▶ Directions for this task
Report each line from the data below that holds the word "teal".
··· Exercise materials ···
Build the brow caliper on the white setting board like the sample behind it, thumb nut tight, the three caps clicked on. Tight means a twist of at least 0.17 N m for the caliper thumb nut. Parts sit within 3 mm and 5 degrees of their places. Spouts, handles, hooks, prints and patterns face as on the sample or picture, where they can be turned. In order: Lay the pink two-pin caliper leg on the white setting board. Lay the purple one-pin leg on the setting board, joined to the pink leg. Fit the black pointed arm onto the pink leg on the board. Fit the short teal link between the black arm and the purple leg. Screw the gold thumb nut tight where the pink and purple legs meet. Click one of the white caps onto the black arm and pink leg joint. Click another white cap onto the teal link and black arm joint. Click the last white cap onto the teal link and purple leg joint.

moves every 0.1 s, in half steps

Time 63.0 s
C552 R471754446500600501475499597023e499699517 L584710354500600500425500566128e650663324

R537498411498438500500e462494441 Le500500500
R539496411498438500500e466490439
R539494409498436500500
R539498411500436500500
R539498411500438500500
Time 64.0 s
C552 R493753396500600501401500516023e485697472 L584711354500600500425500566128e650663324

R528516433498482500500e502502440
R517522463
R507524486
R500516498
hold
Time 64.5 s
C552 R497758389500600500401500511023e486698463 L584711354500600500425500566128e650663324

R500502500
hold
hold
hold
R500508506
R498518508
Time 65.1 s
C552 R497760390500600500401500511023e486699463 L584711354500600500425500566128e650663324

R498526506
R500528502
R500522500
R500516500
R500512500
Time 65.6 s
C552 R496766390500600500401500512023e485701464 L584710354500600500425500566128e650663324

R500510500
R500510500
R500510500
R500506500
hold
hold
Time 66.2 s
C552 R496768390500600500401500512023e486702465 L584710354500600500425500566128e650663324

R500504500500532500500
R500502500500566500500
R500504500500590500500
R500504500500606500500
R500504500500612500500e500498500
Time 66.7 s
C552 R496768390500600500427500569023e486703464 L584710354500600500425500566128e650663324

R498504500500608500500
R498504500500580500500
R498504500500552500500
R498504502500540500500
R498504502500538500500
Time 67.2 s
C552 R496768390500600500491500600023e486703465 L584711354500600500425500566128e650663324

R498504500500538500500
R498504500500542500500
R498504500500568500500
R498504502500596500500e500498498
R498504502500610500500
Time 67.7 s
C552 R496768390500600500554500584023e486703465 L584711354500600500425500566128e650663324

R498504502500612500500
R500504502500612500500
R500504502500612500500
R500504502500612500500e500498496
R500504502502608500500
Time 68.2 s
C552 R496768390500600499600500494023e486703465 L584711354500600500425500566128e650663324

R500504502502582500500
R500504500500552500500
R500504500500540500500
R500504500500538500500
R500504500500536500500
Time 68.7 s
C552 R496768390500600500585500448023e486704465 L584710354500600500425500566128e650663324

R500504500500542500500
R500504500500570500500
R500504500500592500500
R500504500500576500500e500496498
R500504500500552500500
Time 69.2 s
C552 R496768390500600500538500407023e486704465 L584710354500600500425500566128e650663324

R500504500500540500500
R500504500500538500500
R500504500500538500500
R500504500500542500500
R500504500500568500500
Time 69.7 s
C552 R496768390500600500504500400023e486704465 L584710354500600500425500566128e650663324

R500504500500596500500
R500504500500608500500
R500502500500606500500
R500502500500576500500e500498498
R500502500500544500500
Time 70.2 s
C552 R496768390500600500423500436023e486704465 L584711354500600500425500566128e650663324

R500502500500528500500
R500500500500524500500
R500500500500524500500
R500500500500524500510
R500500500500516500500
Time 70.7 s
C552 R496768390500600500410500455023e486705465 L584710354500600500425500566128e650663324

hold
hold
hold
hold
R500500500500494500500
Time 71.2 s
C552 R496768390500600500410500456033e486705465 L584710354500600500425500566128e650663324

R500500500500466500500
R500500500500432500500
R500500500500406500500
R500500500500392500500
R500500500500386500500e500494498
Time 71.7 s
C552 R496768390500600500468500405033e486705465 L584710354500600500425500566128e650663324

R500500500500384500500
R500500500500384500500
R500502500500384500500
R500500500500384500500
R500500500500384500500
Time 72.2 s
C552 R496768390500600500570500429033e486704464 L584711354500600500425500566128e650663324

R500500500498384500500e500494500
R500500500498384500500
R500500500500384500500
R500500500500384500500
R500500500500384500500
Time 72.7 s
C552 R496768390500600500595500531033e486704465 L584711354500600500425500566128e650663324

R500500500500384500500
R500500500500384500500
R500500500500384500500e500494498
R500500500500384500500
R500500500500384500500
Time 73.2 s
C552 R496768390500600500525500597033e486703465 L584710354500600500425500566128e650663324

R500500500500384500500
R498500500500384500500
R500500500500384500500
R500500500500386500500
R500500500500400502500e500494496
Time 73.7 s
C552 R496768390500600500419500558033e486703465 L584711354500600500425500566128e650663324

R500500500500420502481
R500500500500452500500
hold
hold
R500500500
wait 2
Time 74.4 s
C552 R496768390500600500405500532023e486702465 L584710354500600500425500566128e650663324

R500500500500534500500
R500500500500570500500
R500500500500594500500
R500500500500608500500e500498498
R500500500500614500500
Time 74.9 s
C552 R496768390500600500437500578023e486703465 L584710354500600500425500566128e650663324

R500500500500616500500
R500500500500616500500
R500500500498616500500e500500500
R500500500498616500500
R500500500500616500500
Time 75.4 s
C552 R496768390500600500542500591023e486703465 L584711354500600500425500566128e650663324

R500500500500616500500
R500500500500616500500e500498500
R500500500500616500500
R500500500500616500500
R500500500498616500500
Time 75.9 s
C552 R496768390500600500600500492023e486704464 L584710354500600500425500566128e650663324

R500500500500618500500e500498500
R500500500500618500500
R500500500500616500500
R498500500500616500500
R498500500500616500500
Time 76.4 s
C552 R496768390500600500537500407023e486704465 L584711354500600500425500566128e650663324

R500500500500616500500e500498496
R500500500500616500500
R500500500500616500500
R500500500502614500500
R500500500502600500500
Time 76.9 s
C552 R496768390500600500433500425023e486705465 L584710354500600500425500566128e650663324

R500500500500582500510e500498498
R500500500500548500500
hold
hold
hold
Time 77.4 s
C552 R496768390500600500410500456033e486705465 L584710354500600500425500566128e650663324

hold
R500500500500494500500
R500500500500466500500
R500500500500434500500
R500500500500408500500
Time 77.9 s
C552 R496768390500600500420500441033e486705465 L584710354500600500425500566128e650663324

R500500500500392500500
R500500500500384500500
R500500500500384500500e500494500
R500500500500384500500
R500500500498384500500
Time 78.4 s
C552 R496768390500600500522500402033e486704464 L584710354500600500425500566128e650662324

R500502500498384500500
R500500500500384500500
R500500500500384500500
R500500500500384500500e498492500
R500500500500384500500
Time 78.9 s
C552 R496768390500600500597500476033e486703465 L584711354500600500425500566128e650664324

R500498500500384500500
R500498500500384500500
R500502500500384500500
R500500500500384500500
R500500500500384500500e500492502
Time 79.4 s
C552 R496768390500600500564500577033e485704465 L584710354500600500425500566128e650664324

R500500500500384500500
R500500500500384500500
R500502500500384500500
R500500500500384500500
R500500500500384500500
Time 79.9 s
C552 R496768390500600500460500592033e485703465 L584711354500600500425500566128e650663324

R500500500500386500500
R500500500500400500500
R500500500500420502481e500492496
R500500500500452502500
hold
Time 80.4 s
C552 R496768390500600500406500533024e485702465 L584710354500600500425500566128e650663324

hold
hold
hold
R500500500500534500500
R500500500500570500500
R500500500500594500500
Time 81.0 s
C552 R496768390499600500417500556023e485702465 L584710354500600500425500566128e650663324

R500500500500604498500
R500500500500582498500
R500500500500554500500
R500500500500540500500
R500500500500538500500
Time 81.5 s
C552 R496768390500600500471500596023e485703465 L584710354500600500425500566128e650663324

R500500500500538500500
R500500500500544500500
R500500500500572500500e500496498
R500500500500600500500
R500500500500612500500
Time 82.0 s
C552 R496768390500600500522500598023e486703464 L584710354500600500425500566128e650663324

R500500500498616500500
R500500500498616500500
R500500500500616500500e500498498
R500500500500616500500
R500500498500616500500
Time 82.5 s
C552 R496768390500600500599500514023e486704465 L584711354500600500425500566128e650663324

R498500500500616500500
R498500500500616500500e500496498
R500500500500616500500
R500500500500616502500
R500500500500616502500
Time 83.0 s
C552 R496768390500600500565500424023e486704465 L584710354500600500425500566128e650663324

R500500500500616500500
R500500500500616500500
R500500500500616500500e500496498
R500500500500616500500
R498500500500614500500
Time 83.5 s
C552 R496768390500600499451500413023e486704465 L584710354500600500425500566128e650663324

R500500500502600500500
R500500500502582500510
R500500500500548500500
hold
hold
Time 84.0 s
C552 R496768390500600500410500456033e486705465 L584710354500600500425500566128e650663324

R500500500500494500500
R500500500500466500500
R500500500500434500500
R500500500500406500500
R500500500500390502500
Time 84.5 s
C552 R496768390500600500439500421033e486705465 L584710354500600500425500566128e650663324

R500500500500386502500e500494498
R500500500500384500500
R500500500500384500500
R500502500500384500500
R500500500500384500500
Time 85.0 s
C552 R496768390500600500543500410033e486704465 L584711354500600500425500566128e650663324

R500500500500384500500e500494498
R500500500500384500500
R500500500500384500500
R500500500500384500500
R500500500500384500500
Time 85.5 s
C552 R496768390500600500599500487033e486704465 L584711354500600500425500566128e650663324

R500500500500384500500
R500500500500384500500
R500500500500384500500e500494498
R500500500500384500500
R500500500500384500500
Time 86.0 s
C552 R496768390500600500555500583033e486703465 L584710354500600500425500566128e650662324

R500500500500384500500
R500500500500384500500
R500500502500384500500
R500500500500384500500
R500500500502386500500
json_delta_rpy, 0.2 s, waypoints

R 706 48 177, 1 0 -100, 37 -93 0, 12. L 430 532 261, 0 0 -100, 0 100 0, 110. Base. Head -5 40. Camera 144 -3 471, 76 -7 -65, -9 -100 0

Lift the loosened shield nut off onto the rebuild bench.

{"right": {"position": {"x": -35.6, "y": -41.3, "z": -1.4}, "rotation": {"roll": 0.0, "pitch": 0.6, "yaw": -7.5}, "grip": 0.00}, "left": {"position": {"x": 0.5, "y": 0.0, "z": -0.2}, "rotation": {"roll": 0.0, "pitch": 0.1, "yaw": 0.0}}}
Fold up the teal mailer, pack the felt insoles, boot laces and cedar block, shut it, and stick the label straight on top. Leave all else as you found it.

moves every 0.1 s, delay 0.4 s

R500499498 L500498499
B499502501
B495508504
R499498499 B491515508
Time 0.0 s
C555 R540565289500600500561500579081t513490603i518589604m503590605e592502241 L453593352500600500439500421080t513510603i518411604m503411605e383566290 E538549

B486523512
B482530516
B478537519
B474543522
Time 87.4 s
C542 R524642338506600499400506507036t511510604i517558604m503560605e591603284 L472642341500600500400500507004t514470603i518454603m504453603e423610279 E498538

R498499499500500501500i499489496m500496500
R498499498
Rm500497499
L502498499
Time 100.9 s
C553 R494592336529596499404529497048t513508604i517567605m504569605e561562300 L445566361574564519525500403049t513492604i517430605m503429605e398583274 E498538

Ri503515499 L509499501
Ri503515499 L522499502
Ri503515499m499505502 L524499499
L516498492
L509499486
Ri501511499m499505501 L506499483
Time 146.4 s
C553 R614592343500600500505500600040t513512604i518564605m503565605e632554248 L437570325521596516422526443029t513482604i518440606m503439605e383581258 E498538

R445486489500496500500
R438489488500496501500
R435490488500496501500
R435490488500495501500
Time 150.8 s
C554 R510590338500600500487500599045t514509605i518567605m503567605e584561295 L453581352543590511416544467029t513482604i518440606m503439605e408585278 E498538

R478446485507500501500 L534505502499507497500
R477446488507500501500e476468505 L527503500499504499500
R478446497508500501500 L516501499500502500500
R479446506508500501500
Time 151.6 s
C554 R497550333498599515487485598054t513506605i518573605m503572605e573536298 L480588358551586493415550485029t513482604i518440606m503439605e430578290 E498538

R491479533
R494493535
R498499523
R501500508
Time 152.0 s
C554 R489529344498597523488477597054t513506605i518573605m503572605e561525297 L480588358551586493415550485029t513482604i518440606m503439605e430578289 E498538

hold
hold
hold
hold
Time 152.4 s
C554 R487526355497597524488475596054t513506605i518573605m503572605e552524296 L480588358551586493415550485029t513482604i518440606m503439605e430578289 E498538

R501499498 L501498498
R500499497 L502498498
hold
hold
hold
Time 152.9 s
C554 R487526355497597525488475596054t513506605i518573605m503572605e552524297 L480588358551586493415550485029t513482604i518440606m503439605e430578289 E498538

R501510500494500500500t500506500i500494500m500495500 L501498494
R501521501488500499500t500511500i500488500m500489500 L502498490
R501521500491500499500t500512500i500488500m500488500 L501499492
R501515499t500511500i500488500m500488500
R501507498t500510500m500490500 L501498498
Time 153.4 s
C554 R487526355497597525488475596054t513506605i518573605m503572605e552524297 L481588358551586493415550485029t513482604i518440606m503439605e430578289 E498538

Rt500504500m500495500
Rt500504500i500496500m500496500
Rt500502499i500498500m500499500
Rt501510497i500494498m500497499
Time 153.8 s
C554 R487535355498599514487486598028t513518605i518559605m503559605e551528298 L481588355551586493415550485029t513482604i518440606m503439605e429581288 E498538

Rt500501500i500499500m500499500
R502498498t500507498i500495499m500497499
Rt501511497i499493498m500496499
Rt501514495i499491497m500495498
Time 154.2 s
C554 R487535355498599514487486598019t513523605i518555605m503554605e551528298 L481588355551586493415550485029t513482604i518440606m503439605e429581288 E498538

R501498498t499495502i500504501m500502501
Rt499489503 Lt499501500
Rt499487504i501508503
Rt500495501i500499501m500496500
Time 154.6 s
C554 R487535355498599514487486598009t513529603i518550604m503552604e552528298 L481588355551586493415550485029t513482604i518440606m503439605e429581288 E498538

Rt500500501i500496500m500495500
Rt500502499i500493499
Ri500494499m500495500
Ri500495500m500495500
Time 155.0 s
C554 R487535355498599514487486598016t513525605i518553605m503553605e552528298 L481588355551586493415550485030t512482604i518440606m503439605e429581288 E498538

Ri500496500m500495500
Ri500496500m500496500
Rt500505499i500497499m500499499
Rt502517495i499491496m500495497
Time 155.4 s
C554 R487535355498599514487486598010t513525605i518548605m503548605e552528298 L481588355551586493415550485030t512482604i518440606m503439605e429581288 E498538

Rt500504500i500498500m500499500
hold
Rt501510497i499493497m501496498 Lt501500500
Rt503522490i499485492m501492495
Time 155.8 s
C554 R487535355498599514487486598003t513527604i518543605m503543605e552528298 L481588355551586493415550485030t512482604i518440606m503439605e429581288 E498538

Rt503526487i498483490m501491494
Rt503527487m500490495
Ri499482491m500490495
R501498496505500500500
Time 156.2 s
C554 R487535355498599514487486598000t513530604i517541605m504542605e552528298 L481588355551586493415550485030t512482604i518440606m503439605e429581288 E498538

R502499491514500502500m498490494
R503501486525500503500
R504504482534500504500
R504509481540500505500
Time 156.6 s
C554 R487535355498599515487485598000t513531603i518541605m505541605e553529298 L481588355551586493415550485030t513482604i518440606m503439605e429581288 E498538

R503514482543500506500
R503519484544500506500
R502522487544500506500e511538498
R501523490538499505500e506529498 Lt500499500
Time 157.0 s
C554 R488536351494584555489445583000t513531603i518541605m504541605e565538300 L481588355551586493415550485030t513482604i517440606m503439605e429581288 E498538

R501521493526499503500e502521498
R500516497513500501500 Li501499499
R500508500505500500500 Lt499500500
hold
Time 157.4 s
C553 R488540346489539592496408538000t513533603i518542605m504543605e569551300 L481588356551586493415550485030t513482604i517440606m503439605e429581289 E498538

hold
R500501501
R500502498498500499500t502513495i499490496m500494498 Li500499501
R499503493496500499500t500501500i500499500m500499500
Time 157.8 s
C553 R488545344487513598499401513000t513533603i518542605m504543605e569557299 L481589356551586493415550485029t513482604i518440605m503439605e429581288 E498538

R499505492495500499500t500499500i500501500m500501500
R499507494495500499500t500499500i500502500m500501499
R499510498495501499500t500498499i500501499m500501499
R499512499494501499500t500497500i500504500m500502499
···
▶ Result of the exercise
Build the brow caliper on the white setting board like the sample behind it, thumb nut tight, the three caps clicked on. Tight means a twist of at least 0.17 N m for the caliper thumb nut. Parts sit within 3 mm and 5 degrees of their places. Spouts, handles, hooks, prints and patterns face as on the sample or picture, where they can be turned. In order: Lay the pink two-pin caliper leg on the white setting board. Lay the purple one-pin leg on the setting board, joined to the pink leg. Fit the black pointed arm onto the pink leg on the board. Fit the short teal link between the black arm and the purple leg. Screw the gold thumb nut tight where the pink and purple legs meet. Click one of the white caps onto the black arm and pink leg joint. Click another white cap onto the teal link and black arm joint. Click the last white cap onto the teal link and purple leg joint.
Fold up the teal mailer, pack the felt insoles, boot laces and cedar block, shut it, and stick the label straight on top. Leave all else as you found it.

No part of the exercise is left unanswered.